Alfredo Fedrizzi, conselheiro e consultor
Foi uma tarde inteira de manifestações. A maioria dos participantes com um cravo vermelho na mão ou fixado na roupa. Milhares de pessoas em diversos grupos compartilhando posições, vozes e alegrias.
Foi o que vi no dia 25 de abril na principal avenida de Lisboa, a Liberdade, celebrando o fim da ditadura. Explícito no movimento o desejo de preservar a conquista, o espaço do povo nas ruas e em todos os lugares. Em uma época de tantas manifestações virtuais, nas quais as pessoas dizem o que querem, sem filtro e sem respeito, escondidas em perfis falsos, foi emocionante.
Nas ruas, civilidade, coragem e verdade expressas em faixas, cartazes, música e arte. Flores em vez de armas, cravos vermelhos.
Famílias, idosos, crianças: “o melhor legado que lhes posso deixar é terem consciência”, disse um pai. Paz e valores. Cuidado com a liberdade individual e coletiva.
No Brasil, estivemos bem próximos de um rompimento institucional e a manifestação dos portugueses é um exemplo
Eu observava e registrava. “Só há liberdade a sério quando houver paz, pão, habitação, saúde, educação.” “Quem ensina a ter asas não pode rastejar.” “Fascismo nunca mais.” “Para a guerra vai milhões. Para nós só há tostões.” “Todas sabemos”, manifesto de 900 mulheres contra o assédio sexual. “Habitação é um direito, sem ela nada feito.” Incontáveis temas. Mais médicos, mais verbas para a cultura ... Impossível descrever tudo.
O cuidado com a democracia em um momento de vulnerabilidade no mundo todo.

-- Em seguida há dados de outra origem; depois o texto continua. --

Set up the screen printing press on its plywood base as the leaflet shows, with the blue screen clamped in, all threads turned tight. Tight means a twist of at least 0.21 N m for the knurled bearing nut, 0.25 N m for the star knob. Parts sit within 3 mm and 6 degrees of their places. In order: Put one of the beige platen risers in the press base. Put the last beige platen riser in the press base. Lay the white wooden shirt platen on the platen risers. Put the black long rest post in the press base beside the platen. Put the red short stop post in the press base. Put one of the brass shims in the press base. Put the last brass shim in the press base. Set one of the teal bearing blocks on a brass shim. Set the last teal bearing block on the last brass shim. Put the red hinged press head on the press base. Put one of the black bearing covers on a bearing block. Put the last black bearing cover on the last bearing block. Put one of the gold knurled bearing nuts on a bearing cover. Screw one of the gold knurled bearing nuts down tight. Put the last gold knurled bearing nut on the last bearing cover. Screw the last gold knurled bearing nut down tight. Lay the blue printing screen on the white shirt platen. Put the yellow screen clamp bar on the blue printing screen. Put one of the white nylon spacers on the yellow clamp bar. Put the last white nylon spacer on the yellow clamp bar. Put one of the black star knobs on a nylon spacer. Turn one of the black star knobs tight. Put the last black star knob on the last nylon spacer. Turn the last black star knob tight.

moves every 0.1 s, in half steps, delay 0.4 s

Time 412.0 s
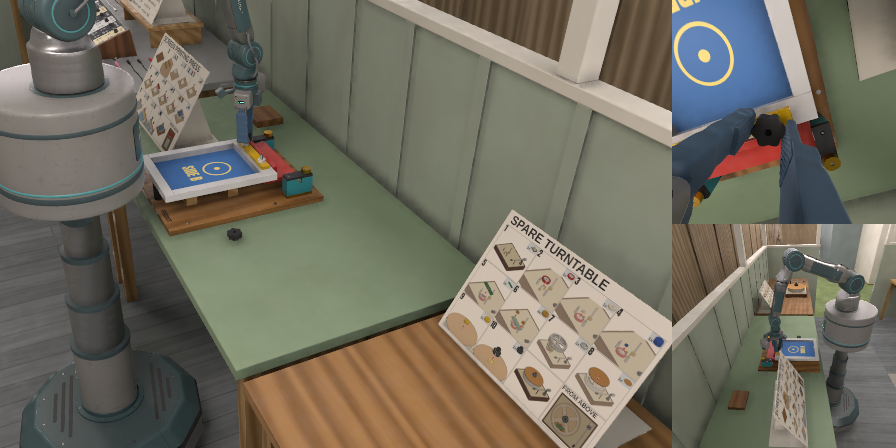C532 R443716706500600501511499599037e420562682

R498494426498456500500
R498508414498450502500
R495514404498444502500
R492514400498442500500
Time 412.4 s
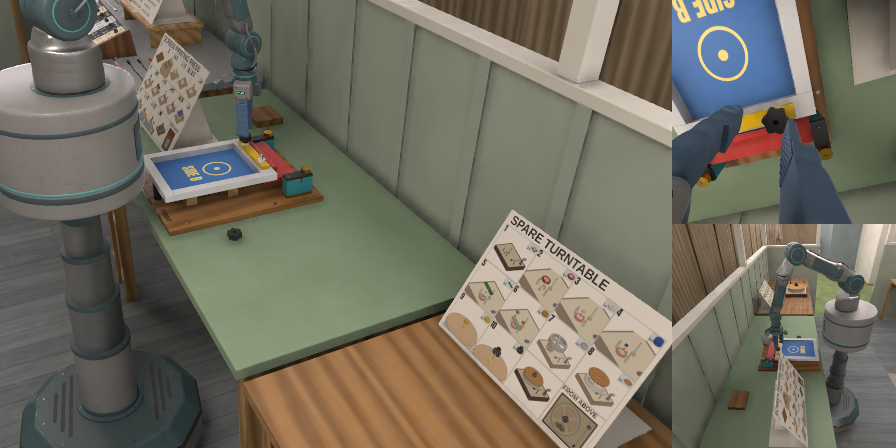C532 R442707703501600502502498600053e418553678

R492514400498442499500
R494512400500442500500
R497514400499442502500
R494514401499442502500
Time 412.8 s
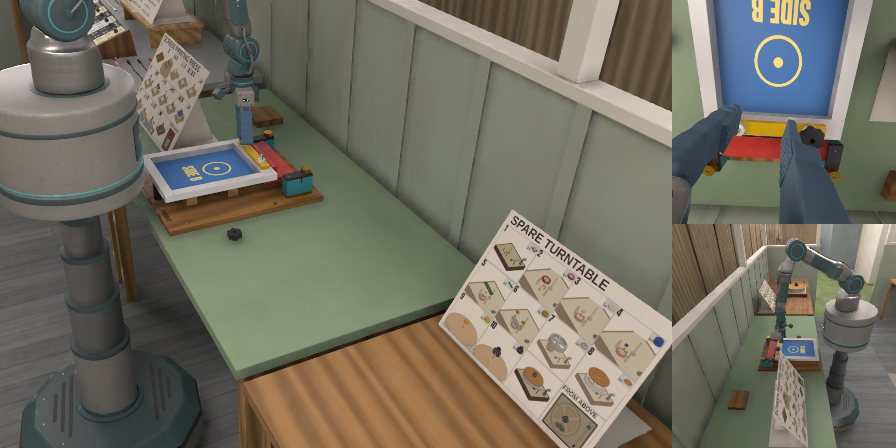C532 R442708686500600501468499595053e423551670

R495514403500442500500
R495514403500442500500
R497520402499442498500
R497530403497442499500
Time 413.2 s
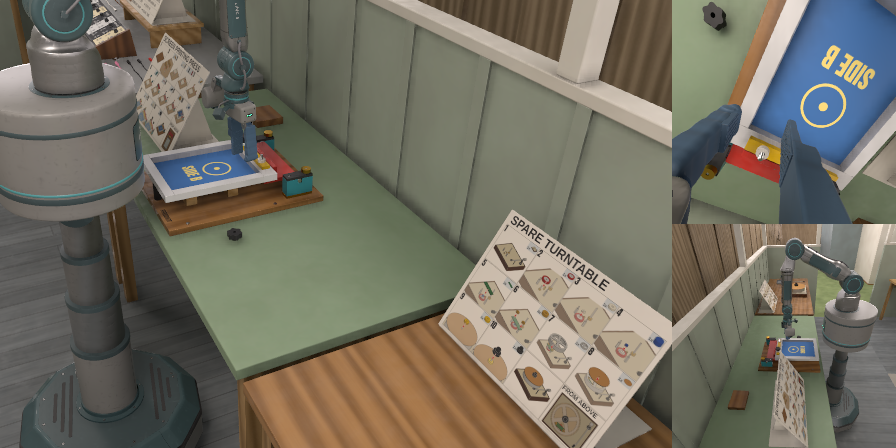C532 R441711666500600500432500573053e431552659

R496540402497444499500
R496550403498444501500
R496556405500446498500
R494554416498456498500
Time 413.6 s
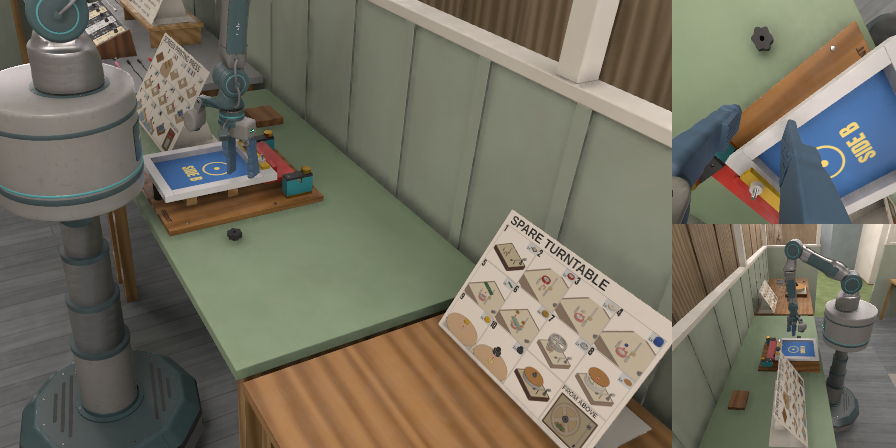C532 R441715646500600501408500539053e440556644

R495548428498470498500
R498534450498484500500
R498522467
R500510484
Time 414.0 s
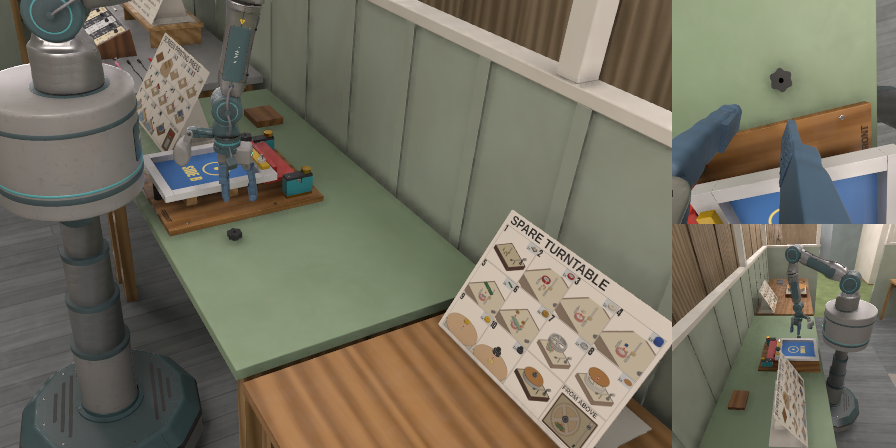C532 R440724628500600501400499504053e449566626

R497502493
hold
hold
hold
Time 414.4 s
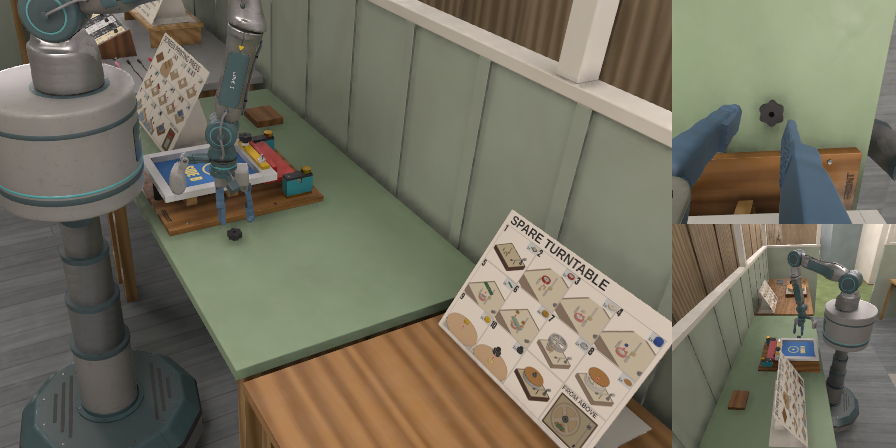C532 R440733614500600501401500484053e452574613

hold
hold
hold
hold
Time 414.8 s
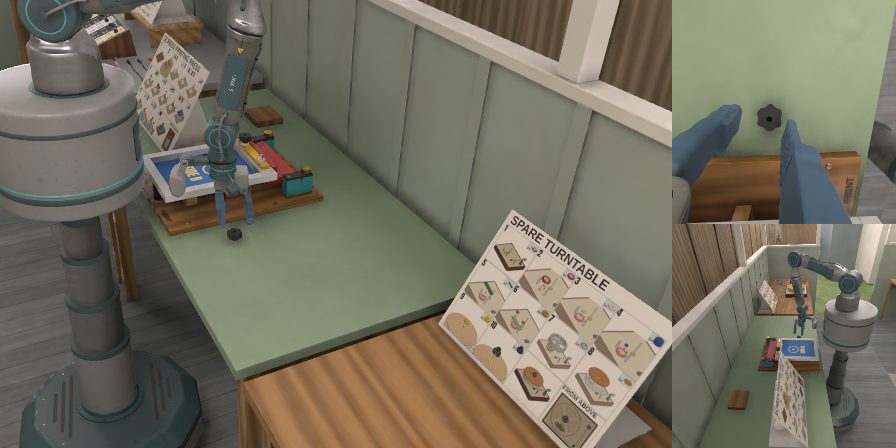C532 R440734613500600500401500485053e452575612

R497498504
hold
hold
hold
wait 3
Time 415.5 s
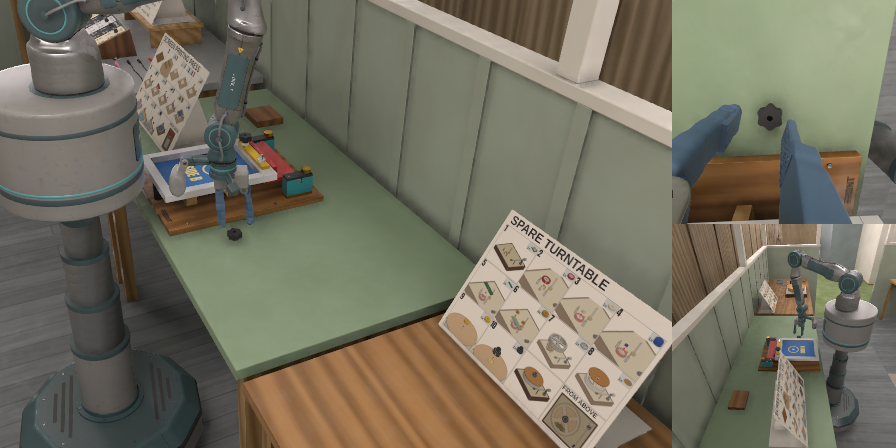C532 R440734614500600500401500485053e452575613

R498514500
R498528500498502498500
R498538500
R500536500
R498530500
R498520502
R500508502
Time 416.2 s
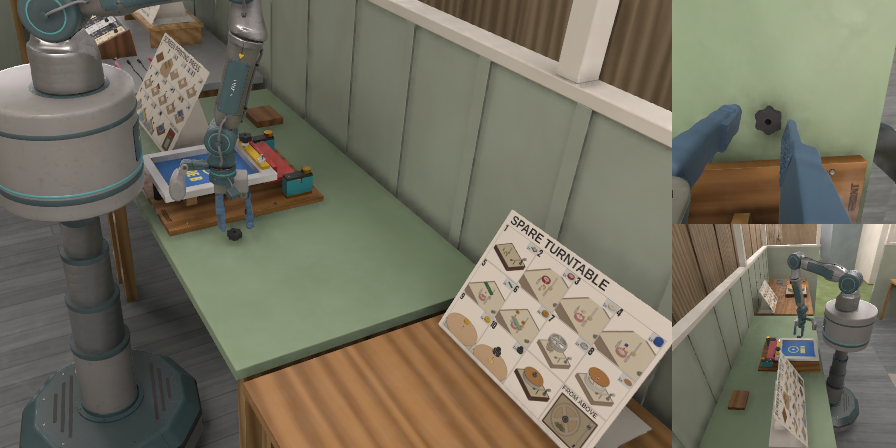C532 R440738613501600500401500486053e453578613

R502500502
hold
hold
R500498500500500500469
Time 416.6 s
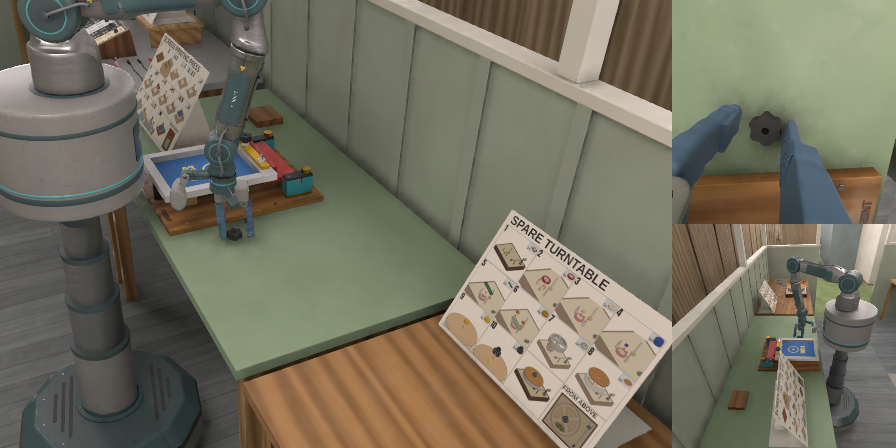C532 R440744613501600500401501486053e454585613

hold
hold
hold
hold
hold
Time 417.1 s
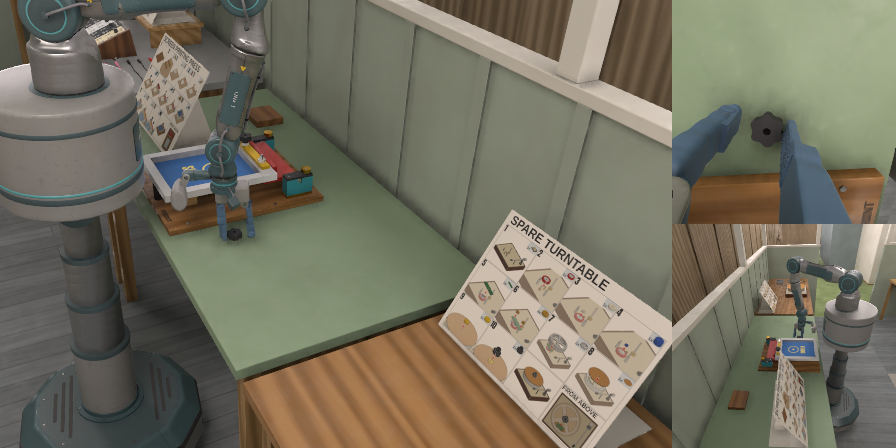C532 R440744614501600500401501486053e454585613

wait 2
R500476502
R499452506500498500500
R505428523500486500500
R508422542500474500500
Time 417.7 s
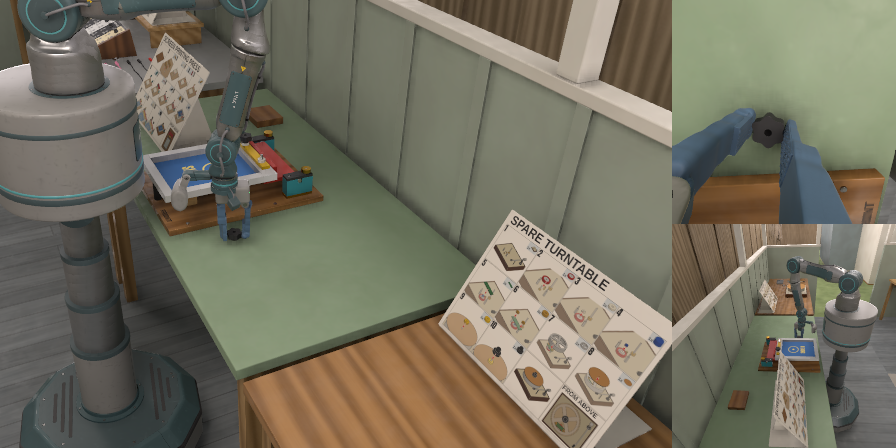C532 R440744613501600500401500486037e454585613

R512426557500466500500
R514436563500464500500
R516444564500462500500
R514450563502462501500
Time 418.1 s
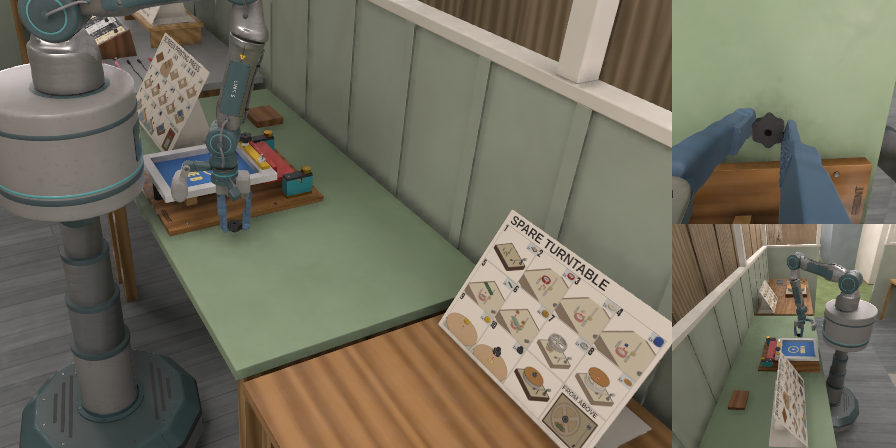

Grândola, Vila Morena, hino da Revolução dos Cravos que acabou com a ditadura salazarista, cantada por todos. Portugal viveu 48 anos sob regime autoritário, o período mais longo registrado na Europa Ocidental no século 20. A renovação dos cuidados com a democracia é expressa nas ruas todos os anos para que nunca mais aconteça.
No Brasil estivemos bem próximos de um rompimento institucional e a manifestação dos portugueses é um exemplo: unir a sociedade para dizer não ao totalitarismo. As crenças e vontades do povo, ao vivo, mostrando a cara e assumindo o que quer e precisa para uma vida digna. Sem perfis falsos, sem fake news, sem se esconder atrás de telas, no anonimato da internet.
Voltei para casa me lembrando de Cazuza: “Brasil, mostra a tua cara”. Vamos celebrar a democracia levando nossa cultura, nossa alegria e nossas famílias para as ruas. Vamos mostrar o que desejamos para nós e para o mundo, carregando flores, não armas. Vamos criar um dia como este no Brasil?